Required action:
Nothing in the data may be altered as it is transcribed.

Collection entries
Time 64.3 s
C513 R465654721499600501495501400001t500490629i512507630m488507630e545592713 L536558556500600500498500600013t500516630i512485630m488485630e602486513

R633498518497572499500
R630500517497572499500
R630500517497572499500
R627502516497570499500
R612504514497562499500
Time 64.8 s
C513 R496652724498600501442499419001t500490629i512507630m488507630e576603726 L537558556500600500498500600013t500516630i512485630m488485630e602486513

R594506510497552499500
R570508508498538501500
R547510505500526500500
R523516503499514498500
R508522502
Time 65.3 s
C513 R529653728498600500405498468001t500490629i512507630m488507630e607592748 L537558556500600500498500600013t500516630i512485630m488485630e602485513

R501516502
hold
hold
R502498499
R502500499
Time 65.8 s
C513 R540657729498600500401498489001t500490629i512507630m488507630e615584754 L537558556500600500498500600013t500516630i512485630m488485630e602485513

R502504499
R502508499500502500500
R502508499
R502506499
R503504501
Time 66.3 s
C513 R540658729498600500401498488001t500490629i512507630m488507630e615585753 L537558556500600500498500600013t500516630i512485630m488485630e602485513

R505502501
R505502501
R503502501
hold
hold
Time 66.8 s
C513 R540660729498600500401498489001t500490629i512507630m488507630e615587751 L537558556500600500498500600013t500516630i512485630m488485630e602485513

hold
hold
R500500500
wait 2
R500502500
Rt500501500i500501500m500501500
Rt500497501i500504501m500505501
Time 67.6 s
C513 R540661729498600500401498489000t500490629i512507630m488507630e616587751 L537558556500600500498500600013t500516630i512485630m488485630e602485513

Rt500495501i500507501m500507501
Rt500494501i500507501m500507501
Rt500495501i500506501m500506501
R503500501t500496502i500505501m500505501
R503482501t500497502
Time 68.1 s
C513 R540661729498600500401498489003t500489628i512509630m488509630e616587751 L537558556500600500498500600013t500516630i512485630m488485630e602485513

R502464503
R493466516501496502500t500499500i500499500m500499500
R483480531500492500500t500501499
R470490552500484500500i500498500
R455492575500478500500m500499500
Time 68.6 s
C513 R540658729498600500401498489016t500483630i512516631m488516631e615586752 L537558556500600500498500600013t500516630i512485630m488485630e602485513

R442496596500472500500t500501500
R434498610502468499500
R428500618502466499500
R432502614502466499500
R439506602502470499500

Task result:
Time 64.3 s
C513 R465654721499600501495501400001t500490629i512507630m488507630e545592713 L536558556500600500498500600013t500516630i512485630m488485630e602486513

R633498518497572499500
R630500517497572499500
R630500517497572499500
R627502516497570499500
R612504514497562499500
Time 64.8 s
C513 R496652724498600501442499419001t500490629i512507630m488507630e576603726 L537558556500600500498500600013t500516630i512485630m488485630e602486513

R594506510497552499500
R570508508498538501500
R547510505500526500500
R523516503499514498500
R508522502
Time 65.3 s
C513 R529653728498600500405498468001t500490629i512507630m488507630e607592748 L537558556500600500498500600013t500516630i512485630m488485630e602485513

R501516502
hold
hold
R502498499
R502500499
Time 65.8 s
C513 R540657729498600500401498489001t500490629i512507630m488507630e615584754 L537558556500600500498500600013t500516630i512485630m488485630e602485513

R502504499
R502508499500502500500
R502508499
R502506499
R503504501
Time 66.3 s
C513 R540658729498600500401498488001t500490629i512507630m488507630e615585753 L537558556500600500498500600013t500516630i512485630m488485630e602485513

R505502501
R505502501
R503502501
hold
hold
Time 66.8 s
C513 R540660729498600500401498489001t500490629i512507630m488507630e615587751 L537558556500600500498500600013t500516630i512485630m488485630e602485513

hold
hold
R500500500
wait 2
R500502500
Rt500501500i500501500m500501500
Rt500497501i500504501m500505501
Time 67.6 s
C513 R540661729498600500401498489000t500490629i512507630m488507630e616587751 L537558556500600500498500600013t500516630i512485630m488485630e602485513

Rt500495501i500507501m500507501
Rt500494501i500507501m500507501
Rt500495501i500506501m500506501
R503500501t500496502i500505501m500505501
R503482501t500497502
Time 68.1 s
C513 R540661729498600500401498489003t500489628i512509630m488509630e616587751 L537558556500600500498500600013t500516630i512485630m488485630e602485513

R502464503
R493466516501496502500t500499500i500499500m500499500
R483480531500492500500t500501499
R470490552500484500500i500498500
R455492575500478500500m500499500
Time 68.6 s
C513 R540658729498600500401498489016t500483630i512516631m488516631e615586752 L537558556500600500498500600013t500516630i512485630m488485630e602485513

R442496596500472500500t500501500
R434498610502468499500
R428500618502466499500
R432502614502466499500
R439506602502470499500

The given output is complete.